Du hast meine Seele vom Tode errettet, mein Auge von den Tränen, meinen Fuß vom Gleiten.

Die Rettung der Seele vom Tod – grade am Beginn der Passionszeit, an deren Ende ja die Überwindung des Todes steht, besteht die Gefahr, diesen Text vorschnell und kritiklos durch eine christliche Brille zu betrachten. Gegen eine solche christliche Brille ist erstmal nichts einzuwenden. Man muss jedoch in der Lage sein, sich durch Hinweise, die der Text gibt, zeitweise von der christlichen Brille zu lösen bzw. die Aussagen, die man aufgrund der christlichen Brille tätigen würde, nocheinmal zu hinterfragen.

Dem Losungstext gehen mehrere Verse voran. Zunächst wird erklärt, dass der Beter JHWH liebt und dieser ihn erhört und aus realer Todesgefahr errettet hat (V. 1-6). In V. 7 wird dann die Seele zur Ruhe gemahnt, da Gott ihr ja Gutes tut. Es kommt dann in V. 8 zu einer Veränderung im Text. Zuvor wurde von JHWH immer nur in der 3. Person gesprochen (V. 1-7), in V. 8 wird nun JHWH direkt angesprochen. Man kann nun sicher über verschiedene Entstehungsschichten des Textes sprechen. Ich aber finde es viel spannender, zu sehen, was der Redaktor hier vermittelt. Sowohl in V. 1-7 als auch in V. 8 lautet die zentrale Aussage: JHWH hat aus Todesgefahr gerettet. Inhaltlich also nichts Neues. Der Unterschied liegt jedoch darin, dass in 1-7 über JHWH, in V. 8 mit JHWH gesprochen wird. Über JHWH reden hat seine Zeit, mit JHWH reden hat seine Zeit. Der Psalmist spricht im Gebet erst über JHWH, er macht den Hörern und Lesern mit der Rede über JHWH plausibel, warum er überhaupt betet.

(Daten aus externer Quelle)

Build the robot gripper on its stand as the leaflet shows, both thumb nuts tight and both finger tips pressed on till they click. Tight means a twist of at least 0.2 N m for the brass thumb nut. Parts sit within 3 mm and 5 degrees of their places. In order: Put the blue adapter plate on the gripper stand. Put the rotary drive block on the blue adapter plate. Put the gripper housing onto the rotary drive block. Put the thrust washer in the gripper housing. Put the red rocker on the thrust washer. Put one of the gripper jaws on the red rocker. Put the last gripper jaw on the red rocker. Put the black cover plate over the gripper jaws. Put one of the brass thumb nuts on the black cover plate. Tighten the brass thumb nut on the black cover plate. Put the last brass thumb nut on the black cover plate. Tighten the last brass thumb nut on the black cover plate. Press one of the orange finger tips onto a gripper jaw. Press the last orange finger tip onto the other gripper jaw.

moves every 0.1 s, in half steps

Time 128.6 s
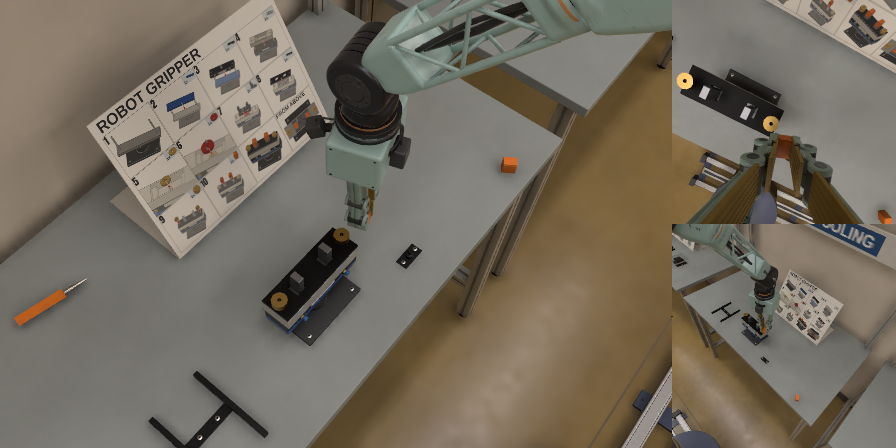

Ich glaube, wir können aus diesem Psalm lernen, dass wir uns bewusst machen, warum wir beten – und auch keine Scheu davor haben, anderen gegenüber zu erklären, was uns zum Gebet bringt.

Ich habe zu Beginn von der Passionszeit und der christlichen Brille gesprochen. Die Brille möchte ich jetzt wieder aufsetzen. Mit Blick auf die Situation des Psalmisten ist zu sagen: Er spricht von einem gegenwärtigen, für Menschen fühlbaren Tod – vom leiblichen Tod. Dieser Tod ist auch nach Christi Auferstehung nicht aus der Welt. Gestorben und begraben wird weiterhin. Der leibliche Tod ist ein Schlusspunkt hinter dem irdischen Leben. Doch Christen dürfen auf einen weiteren, wichtigen Punkt Vertrauen: Die Auferstehung Christi. Sie ist der Punkt, der aus dem Schlußpunkt hinter dem irdischen Leben den Doppelpunkt vor dem ewigen Leben macht. Der Entstehung dieses Doppelpunktes gedenken wir in den nächsten 40 Tagen der Passionszeit.